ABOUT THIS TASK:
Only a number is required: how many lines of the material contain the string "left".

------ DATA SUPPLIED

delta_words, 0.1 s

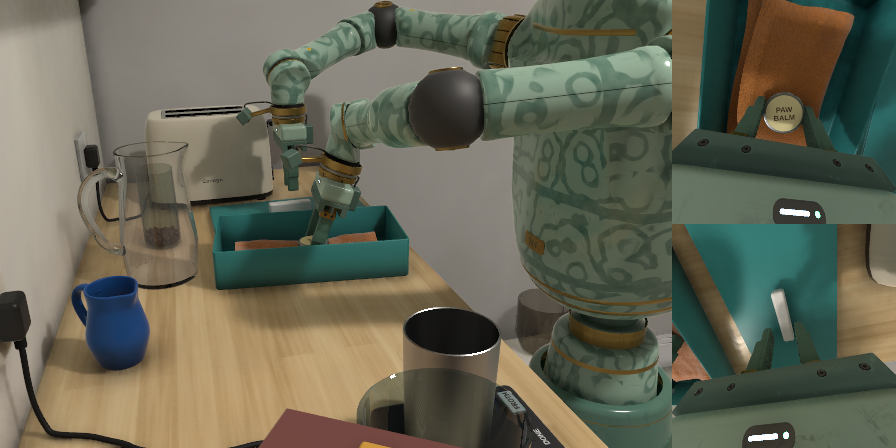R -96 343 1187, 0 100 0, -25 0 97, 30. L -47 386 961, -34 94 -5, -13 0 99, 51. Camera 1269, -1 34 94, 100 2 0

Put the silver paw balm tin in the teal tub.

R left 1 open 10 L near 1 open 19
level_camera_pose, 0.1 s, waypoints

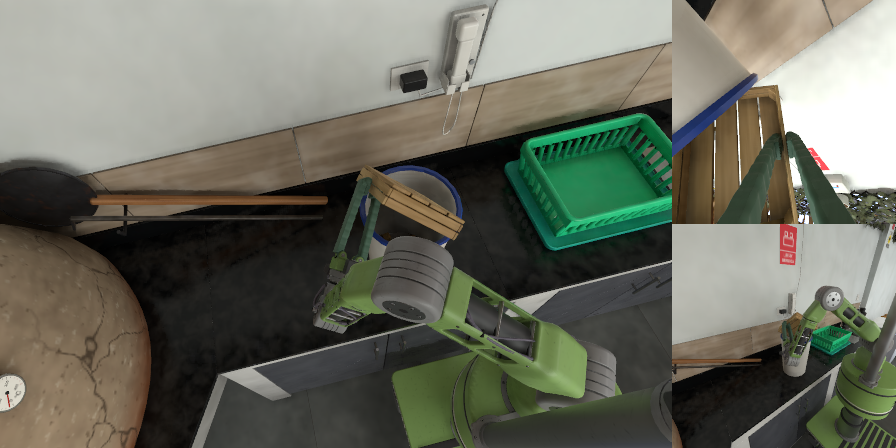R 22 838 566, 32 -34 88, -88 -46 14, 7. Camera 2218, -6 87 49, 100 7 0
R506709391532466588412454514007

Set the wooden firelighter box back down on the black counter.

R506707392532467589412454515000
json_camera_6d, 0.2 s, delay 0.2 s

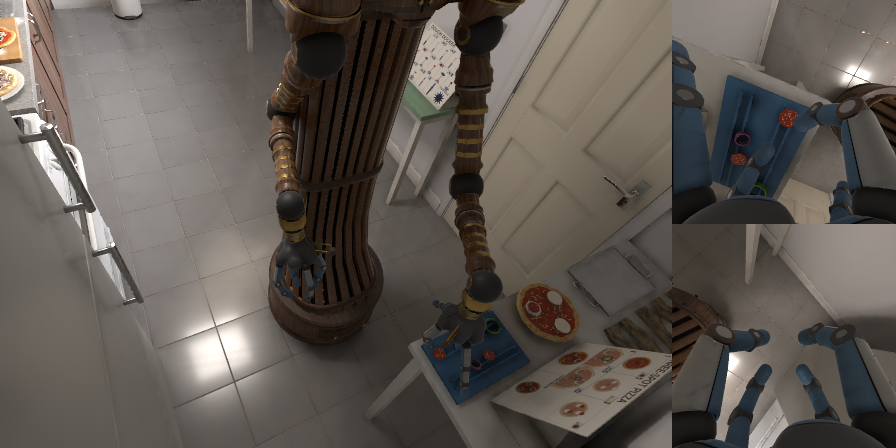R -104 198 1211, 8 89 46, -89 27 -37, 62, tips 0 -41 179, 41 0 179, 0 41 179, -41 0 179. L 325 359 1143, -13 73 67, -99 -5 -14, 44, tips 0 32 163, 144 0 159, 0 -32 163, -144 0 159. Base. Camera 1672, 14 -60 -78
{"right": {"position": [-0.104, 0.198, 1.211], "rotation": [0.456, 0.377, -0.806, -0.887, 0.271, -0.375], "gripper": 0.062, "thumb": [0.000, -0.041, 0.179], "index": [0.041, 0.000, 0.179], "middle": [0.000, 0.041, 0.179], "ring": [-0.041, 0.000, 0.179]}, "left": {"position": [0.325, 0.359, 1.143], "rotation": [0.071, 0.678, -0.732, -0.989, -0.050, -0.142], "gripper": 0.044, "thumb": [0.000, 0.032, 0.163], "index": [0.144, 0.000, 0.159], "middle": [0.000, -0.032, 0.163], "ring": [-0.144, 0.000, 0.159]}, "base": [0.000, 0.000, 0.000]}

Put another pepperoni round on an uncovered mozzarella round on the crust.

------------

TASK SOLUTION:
2